Page:Oregon Exchanges.pdf/49

From Wikisource
Jump to navigation Jump to search
This page has been proofread, but needs to be validated.
Oregon Exchanges
November, 1917

Small Town Men; Big Town Time

By Sam Baddon, Northwest Editor of the Oregon Journal.

TO give big circuit service on small time stuff is the function of the Northwest editor, of the state editor, the country editor, the correspondence editor, or various other things he is frequently called. But whatever he may be called he is the man who handles and manhandles the news sent by the up-state and "sister state" country correspondents, by telegraph, by telephone and by mail, to the Portland daily newspaper.

In consideration of the country correspondent, the representative of the big daily who himself lives in a community large enough to support a daily paper or papers of its own, must be eliminated. In such daily paper towns, the Northwest editor is able to get the services of at least fairly well trained newspaper men, who once they become accustomed to the requirements and style of the metropolitan paper they represent, may be depended upon for protection on all big stories and for good clean copy.

But in the real country towns—in the rural districts and the scattered communities—it becomes a difficult matter to establish satisfactory cooperative relations between the desk man in the city and the correspondent in the hay field. This is not necessarily because of lack of sympathy and desire for unity of purpose between the editor and his correspondents, but because of a number of circumstances developed in no other branch of metropolitan newspaper making.

Small town correspondents are recruited from all walks of life—farmers, school teachers (men and women), high school students, commercial club secretaries, ministers, store keepers, et al. Few of them the editor ever meets personally, this circumstance adding to the difficulties of getting efficient service.

The correspondent, however, enters upon his new duties with glittering journalistic ambitions and high hopes. He has his letter of instructions and his ready-addressed envelopes for the dispatch of news, and he can't see how he can go wrong.
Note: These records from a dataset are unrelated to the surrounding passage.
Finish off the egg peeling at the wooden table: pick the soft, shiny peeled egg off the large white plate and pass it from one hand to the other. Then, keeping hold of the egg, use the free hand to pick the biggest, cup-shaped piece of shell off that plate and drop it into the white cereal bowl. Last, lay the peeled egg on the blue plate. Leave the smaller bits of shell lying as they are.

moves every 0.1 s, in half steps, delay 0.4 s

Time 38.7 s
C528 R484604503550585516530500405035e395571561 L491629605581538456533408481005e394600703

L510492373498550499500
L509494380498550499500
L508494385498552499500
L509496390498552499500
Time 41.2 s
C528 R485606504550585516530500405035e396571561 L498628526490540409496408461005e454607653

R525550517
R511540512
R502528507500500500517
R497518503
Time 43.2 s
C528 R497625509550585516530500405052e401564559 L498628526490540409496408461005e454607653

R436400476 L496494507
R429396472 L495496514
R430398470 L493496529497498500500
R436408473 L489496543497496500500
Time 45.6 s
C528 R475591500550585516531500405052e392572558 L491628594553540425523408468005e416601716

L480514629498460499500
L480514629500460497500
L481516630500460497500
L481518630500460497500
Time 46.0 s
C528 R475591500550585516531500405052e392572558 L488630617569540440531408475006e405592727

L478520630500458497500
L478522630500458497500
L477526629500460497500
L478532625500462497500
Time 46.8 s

So over in Sweetpea Center Bill Bobbin 's cow falls down the well, and breaks its leg. An event of considerable importance to Bobbins and the community, to say nothing of the cow, and the correspondent in his ardor to do the right thing by his Portland paper, forgets all about his letter of instructions, breaks for the nearest telegraph office and before the North west editor can head him of, one hundred or two hundred or three hundred words of telegraph tolls have been added to the Portland paper's account from Sweetpea Center.

The Northwest editor then gently but firmly informs the correspondent that he has "spilled the beans"; that his story should have been sent by mail.

The next week the Sweetpea Center bank cashier disappears with $5000 of the bank's money and the minister's daughter, and the correspondent, three or four days later, sends his laboriously composed story by mail.

Again the Northwest editor gently but firmly informs the correspondent that the story should have been sent by wire.